Attendance: Attendance will be taken every week for both in-person and virtual students.
Participation: Participation will not be recorded for grading purposes, but extra points can be given for outstanding in-class participation.
Homework: The readings are required to be finished before the lecture. The assignments are coding homework that need to be submitted before the day of the in-class experiment session. This is to make sure students will investigate the codes before the class. The in-class experiment session will be used to discuss the details and show some solutions.

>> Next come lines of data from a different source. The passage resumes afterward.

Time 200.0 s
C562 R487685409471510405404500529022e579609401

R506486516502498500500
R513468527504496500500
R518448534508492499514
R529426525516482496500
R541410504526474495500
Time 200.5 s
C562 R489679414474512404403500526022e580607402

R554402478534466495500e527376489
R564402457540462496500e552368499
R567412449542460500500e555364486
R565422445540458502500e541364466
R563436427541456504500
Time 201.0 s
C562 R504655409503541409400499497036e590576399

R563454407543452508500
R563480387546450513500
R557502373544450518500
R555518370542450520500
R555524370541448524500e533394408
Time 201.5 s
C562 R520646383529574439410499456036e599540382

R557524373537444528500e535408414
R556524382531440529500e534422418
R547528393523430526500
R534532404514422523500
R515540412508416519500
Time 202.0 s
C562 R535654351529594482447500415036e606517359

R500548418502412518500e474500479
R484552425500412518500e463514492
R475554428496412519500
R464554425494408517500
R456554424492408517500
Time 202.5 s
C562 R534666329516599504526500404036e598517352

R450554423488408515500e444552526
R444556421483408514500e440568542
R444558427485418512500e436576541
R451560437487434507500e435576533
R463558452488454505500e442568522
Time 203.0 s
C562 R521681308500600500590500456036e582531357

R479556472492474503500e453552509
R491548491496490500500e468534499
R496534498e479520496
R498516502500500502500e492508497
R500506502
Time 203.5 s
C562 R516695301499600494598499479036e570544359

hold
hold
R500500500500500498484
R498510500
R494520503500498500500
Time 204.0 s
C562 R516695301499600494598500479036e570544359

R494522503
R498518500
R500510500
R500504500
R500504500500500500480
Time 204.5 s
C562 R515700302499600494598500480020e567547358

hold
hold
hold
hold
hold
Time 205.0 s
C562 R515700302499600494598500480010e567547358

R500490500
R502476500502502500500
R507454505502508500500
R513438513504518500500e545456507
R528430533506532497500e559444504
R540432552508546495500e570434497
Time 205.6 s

Project(s): The midterm presentation and final presentation are graded based on the performance of the learning methods implemented by the students and presentation performance of the students. Students are expected to use slides to talk about the details of their implementations.
- 10% Attendance
- 30% Homework
- 30% Midterm Presentation
- 30% Final Presentation
Late Policy: Coding homework late submission will get 0 points because the solutions will be discussed after the due date.
Tentative Course Schedule
|Week 1||Introduction and Setup||Textbook Chapter 1, 2, 3, 4|
|Week 2||MDP, Dynamic Programming||Textbook Chapter 5, 6, 7|
|Week 3||In-class Experiment||DQN with CartPole|
|Week 4||Value Based Methods, Q-learning||Textbook Chapter 9, 10, 11|
|Week 5||In-class Experiment||DQN with Atari|
|Week 6||Policy Gradient Methods||Textbook Chapter 12|
|Week 7||In-class Experiment||DDPG with Pendulum|
|Week 8||Actor-critic Methods||Textbook Chapter 13|
|Week 9||Midterm Presentation||A2C with CartPole|
|Week 10||Model Based, Dyna Architecture||Textbook Chapter 8|
|Week 11||Prioritized Experience Replay||Improving DQN with PER|
|Week 12||Proximal Policy Optimization||CartPole with PPO|
|Week 13||Experience and Gradient Sharing|
|Week 14||Final Presentation|